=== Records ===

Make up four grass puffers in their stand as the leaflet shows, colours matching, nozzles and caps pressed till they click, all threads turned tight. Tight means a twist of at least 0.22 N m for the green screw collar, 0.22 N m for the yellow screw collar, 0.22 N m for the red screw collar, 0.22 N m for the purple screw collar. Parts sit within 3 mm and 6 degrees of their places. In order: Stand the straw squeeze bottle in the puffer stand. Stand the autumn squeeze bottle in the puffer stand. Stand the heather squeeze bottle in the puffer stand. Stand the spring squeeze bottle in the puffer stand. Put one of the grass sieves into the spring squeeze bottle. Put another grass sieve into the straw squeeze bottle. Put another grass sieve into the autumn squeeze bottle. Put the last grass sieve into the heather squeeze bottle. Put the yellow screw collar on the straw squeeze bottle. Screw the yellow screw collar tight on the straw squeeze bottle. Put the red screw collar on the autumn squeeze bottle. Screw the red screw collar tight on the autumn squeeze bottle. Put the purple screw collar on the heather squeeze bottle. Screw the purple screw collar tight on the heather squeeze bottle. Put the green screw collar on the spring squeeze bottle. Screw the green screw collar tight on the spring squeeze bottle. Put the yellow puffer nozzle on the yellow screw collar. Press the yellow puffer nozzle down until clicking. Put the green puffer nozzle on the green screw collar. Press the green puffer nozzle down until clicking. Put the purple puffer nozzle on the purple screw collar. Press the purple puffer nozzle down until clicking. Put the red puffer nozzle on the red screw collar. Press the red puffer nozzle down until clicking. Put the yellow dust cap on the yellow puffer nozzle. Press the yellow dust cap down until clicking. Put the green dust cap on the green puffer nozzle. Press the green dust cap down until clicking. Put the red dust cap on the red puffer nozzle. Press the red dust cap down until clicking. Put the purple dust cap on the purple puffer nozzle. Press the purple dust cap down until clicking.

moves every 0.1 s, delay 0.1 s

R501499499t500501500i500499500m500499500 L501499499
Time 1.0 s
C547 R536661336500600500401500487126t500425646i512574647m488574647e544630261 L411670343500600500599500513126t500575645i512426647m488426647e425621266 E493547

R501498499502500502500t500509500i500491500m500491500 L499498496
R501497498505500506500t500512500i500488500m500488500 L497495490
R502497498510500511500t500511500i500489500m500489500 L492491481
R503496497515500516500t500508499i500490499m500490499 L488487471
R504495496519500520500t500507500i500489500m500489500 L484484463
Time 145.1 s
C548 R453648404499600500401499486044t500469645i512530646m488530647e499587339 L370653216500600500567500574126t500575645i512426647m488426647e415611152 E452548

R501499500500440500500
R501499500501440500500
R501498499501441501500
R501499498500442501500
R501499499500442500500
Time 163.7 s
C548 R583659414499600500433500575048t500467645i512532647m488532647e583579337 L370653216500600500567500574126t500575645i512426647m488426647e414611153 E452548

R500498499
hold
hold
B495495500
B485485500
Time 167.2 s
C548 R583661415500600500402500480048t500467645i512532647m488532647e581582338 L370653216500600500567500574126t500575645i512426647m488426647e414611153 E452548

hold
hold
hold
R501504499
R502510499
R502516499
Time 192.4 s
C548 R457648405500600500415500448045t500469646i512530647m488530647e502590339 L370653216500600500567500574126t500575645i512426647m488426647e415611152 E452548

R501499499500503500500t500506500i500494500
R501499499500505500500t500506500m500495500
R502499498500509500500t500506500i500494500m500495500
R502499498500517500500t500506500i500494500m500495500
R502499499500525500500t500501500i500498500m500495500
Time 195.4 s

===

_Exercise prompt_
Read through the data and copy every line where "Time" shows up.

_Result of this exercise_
Time 1.0 s
Time 145.1 s
Time 163.7 s
Time 167.2 s
Time 192.4 s
Time 195.4 s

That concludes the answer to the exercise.